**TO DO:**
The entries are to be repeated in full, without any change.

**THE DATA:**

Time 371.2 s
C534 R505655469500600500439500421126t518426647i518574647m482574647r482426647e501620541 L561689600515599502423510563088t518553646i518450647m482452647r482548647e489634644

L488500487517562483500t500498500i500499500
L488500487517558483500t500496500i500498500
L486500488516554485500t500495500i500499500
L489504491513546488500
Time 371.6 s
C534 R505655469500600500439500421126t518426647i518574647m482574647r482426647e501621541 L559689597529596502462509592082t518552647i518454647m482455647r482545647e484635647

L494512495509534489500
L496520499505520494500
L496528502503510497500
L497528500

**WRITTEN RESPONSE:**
Time 371.2 s
C534 R505655469500600500439500421126t518426647i518574647m482574647r482426647e501620541 L561689600515599502423510563088t518553646i518450647m482452647r482548647e489634644

L488500487517562483500t500498500i500499500
L488500487517558483500t500496500i500498500
L486500488516554485500t500495500i500499500
L489504491513546488500
Time 371.6 s
C534 R505655469500600500439500421126t518426647i518574647m482574647r482426647e501621541 L559689597529596502462509592082t518552647i518454647m482455647r482545647e484635647

L494512495509534489500
L496520499505520494500
L496528502503510497500
L497528500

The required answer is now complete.